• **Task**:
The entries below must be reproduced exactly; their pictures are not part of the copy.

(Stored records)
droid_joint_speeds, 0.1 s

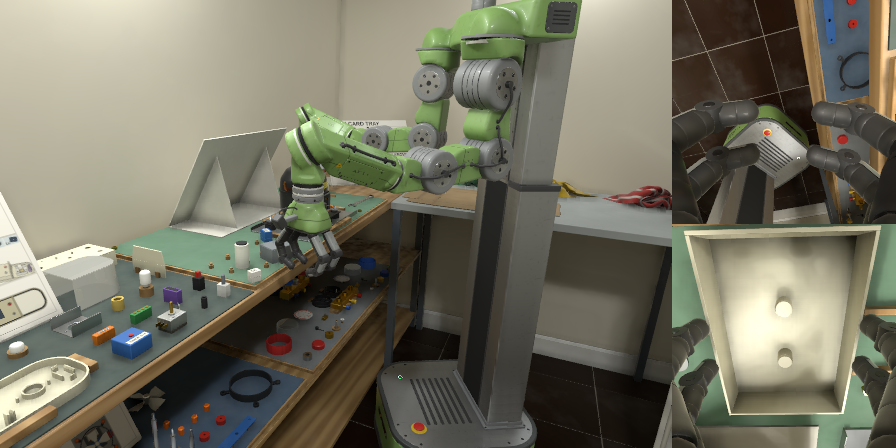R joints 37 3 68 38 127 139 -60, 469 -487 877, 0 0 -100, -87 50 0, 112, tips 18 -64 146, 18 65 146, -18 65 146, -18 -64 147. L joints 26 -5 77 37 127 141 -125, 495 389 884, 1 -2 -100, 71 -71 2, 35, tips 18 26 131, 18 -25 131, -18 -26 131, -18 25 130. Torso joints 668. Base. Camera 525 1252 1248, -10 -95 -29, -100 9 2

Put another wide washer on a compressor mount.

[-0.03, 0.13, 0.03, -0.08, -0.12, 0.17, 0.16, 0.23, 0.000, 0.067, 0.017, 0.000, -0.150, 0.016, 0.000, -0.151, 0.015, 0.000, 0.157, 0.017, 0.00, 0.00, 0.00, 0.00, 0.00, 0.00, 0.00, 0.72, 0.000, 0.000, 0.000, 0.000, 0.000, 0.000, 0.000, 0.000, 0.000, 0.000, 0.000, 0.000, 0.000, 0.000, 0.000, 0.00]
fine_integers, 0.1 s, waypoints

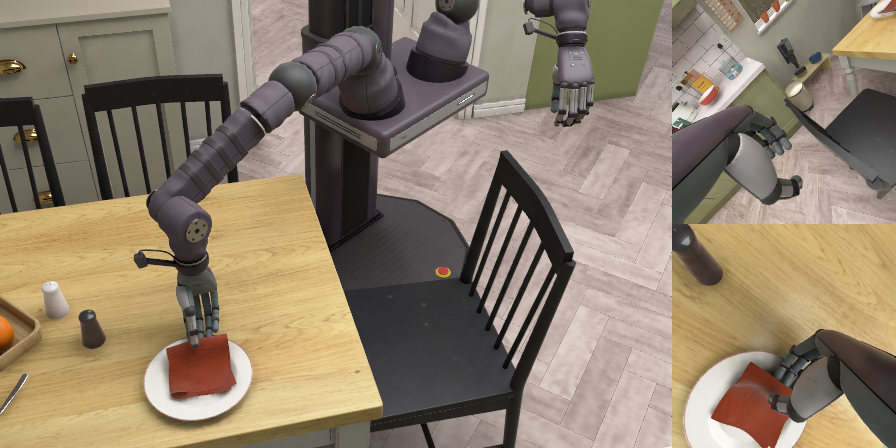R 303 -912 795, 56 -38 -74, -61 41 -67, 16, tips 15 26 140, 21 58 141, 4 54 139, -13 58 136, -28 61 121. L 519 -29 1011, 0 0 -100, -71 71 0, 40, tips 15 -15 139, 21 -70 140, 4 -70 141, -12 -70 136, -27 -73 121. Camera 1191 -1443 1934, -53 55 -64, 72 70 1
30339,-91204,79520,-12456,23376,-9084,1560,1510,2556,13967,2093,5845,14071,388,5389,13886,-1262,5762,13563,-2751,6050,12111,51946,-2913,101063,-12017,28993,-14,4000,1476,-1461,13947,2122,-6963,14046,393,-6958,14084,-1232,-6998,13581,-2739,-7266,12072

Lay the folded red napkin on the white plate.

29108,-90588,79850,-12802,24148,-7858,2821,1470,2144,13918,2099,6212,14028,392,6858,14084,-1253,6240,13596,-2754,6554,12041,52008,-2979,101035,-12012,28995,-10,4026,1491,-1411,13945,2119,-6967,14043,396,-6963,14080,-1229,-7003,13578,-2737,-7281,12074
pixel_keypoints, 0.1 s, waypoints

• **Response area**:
droid_joint_speeds, 0.1 s

R joints 37 3 68 38 127 139 -60, 469 -487 877, 0 0 -100, -87 50 0, 112, tips 18 -64 146, 18 65 146, -18 65 146, -18 -64 147. L joints 26 -5 77 37 127 141 -125, 495 389 884, 1 -2 -100, 71 -71 2, 35, tips 18 26 131, 18 -25 131, -18 -26 131, -18 25 130. Torso joints 668. Base. Camera 525 1252 1248, -10 -95 -29, -100 9 2

Put another wide washer on a compressor mount.

[-0.03, 0.13, 0.03, -0.08, -0.12, 0.17, 0.16, 0.23, 0.000, 0.067, 0.017, 0.000, -0.150, 0.016, 0.000, -0.151, 0.015, 0.000, 0.157, 0.017, 0.00, 0.00, 0.00, 0.00, 0.00, 0.00, 0.00, 0.72, 0.000, 0.000, 0.000, 0.000, 0.000, 0.000, 0.000, 0.000, 0.000, 0.000, 0.000, 0.000, 0.000, 0.000, 0.000, 0.00]
fine_integers, 0.1 s, waypoints

R 303 -912 795, 56 -38 -74, -61 41 -67, 16, tips 15 26 140, 21 58 141, 4 54 139, -13 58 136, -28 61 121. L 519 -29 1011, 0 0 -100, -71 71 0, 40, tips 15 -15 139, 21 -70 140, 4 -70 141, -12 -70 136, -27 -73 121. Camera 1191 -1443 1934, -53 55 -64, 72 70 1
30339,-91204,79520,-12456,23376,-9084,1560,1510,2556,13967,2093,5845,14071,388,5389,13886,-1262,5762,13563,-2751,6050,12111,51946,-2913,101063,-12017,28993,-14,4000,1476,-1461,13947,2122,-6963,14046,393,-6958,14084,-1232,-6998,13581,-2739,-7266,12072

Lay the folded red napkin on the white plate.

29108,-90588,79850,-12802,24148,-7858,2821,1470,2144,13918,2099,6212,14028,392,6858,14084,-1253,6240,13596,-2754,6554,12041,52008,-2979,101035,-12012,28995,-10,4026,1491,-1411,13945,2119,-6967,14043,396,-6963,14080,-1229,-7003,13578,-2737,-7281,12074
pixel_keypoints, 0.1 s, waypoints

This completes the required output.